Der Lyriker und Erzähler Mário de Sá-Carneiro war bis zu seinem Selbstmord 1916 im Alter von 25 Jahren einer der engsten Freunde von Fernando Pessoa und gilt neben diesem mit seinem schmalen Œuvre als der bedeutendste moderne Schriftsteller Portugals. Mit Recht, wie A Confissão de Lúcio beweist, wo auch die Beziehung zu Pessoa aufgearbeitet ist. Wer je den unwiderstehlichen und verführerischen Sog des Eingangskapitels von Zolas Nana verspürt hat, der wird empfänglich sein für die suggestive Kraft von Sá-Carneiros abgründiger Prosa. Als ein kriminalistisch-analytisch angelegtes Vexierspiel um Körper und Geschlechter, Gefühle und Identitäten schreibt der Roman sich in die europäische Moderne. Noch jedem postmodernen Lesetüftler wird er grenzenloses Vergnügen schenken. Spätestens wenn man bemerkt hat, daß der Schluß der Handlung exakt dem Ende von Wildes Dorian Gray nachgebildet ist, wird man sich mit Spannung auf die Suche nach weiteren eingeflickten Versatzstücken machen. Über achtzig Jahre nach seinem Erscheinen sind wir reif für diesen Roman, und es will mir scheinen, man könne sich künftig kaum auf der Höhe literarischer Bildung wähnen, ohne ihn gelesen zu haben.

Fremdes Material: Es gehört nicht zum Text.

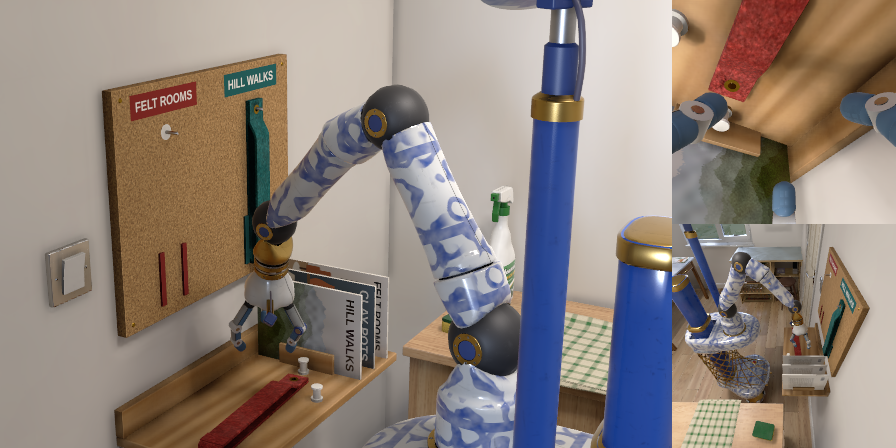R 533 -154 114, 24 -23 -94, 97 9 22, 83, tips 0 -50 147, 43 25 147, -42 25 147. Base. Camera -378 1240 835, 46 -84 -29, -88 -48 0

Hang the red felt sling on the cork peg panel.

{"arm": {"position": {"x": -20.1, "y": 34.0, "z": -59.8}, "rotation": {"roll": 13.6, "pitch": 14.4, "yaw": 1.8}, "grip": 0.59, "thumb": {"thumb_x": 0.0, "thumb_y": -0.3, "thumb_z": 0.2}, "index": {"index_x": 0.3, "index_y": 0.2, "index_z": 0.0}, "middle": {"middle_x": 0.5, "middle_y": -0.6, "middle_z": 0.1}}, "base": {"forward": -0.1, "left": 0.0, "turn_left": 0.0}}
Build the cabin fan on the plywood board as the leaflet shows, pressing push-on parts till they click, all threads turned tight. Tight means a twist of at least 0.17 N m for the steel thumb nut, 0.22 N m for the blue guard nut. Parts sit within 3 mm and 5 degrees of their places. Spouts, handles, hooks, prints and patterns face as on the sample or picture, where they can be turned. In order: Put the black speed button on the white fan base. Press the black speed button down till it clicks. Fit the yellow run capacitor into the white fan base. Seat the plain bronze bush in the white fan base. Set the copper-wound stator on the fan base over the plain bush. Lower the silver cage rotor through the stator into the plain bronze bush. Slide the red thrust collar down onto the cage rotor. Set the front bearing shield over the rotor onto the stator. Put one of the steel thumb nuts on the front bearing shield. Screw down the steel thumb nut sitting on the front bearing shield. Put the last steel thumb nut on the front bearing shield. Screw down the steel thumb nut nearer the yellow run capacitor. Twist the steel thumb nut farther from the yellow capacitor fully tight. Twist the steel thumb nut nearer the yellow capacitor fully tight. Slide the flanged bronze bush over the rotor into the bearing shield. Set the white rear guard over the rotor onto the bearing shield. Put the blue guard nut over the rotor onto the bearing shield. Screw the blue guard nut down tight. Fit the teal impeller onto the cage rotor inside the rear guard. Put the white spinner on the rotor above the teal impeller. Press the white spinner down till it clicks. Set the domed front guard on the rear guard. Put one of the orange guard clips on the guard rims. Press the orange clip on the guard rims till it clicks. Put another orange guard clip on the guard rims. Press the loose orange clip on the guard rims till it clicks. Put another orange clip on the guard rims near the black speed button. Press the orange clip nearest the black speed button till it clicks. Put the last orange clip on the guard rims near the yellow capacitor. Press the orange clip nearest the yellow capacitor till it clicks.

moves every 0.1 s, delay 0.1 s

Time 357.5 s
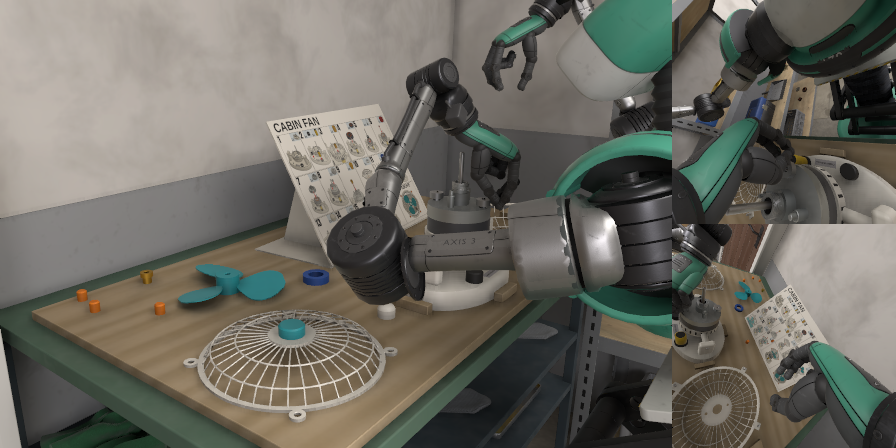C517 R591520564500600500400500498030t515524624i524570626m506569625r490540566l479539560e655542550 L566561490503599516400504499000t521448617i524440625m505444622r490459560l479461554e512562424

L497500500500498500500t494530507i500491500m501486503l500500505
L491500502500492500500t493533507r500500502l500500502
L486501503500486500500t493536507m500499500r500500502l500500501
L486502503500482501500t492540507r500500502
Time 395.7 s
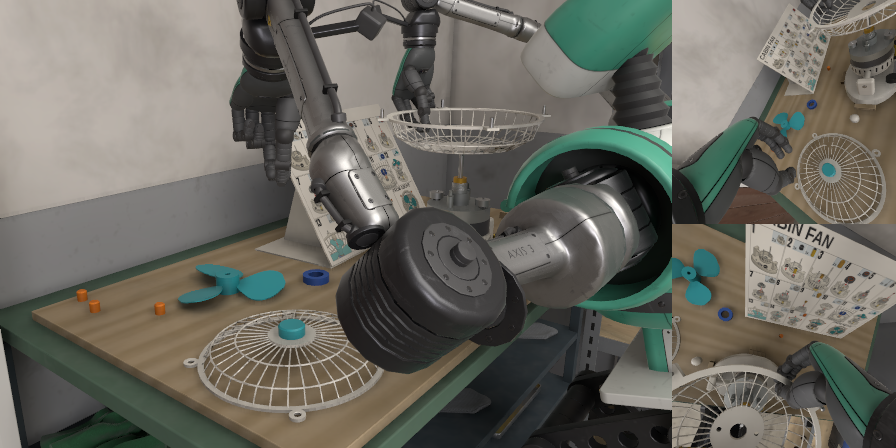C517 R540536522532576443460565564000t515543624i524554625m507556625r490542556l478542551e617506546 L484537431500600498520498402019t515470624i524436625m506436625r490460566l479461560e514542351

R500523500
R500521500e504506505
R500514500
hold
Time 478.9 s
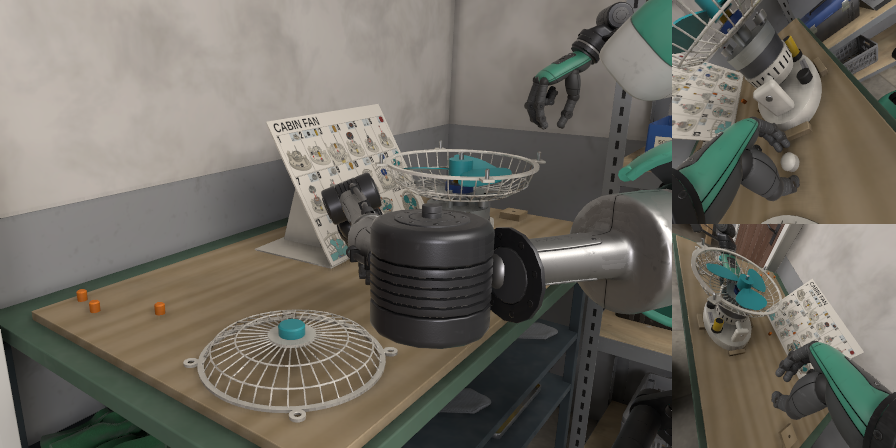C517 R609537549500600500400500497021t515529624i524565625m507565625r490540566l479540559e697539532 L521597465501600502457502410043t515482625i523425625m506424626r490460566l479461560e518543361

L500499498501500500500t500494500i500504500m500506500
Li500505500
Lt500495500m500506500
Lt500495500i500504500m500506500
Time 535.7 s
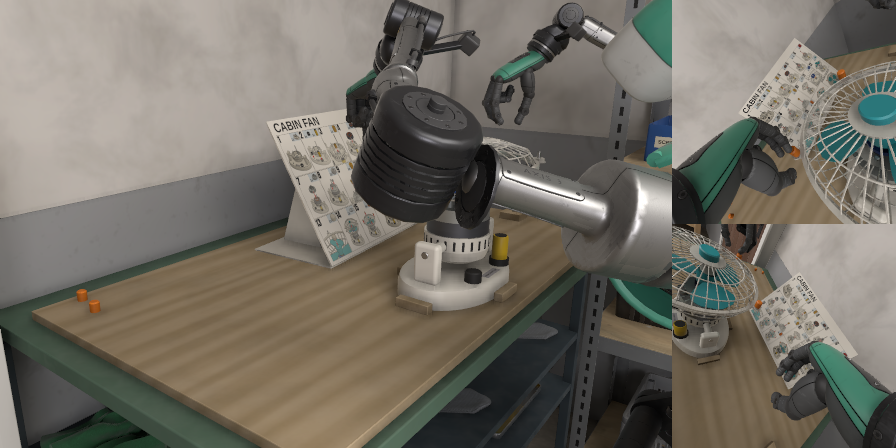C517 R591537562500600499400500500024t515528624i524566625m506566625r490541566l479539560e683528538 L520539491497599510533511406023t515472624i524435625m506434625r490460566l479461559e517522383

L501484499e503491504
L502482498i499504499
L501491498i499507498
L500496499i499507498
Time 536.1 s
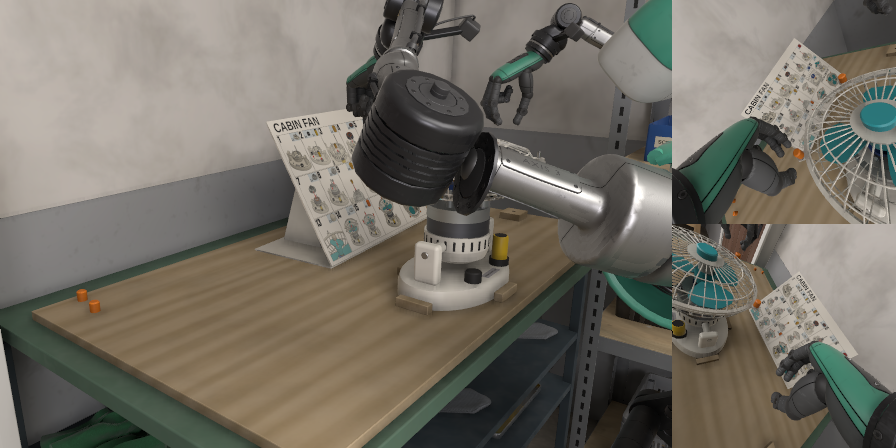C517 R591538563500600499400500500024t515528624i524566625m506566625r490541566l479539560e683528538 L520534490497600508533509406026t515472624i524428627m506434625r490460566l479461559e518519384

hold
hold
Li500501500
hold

Mário de Sá-Carneiro: Lúcios Bekenntnis; a. d. Port. u. mit e. Nachw. vers. von Berthold Zilly; Frankfurt a. M.: Suhrkamp 1997; geb., 136 S.; 19 Mark 80.
Mário de Sá-Carneiro: Lucios Geständnis; aus dem Port. u. mit einem Nachw. von Orlando Grossegesse; München: dtv 1997; kart., 158 S., 12 Mark 90.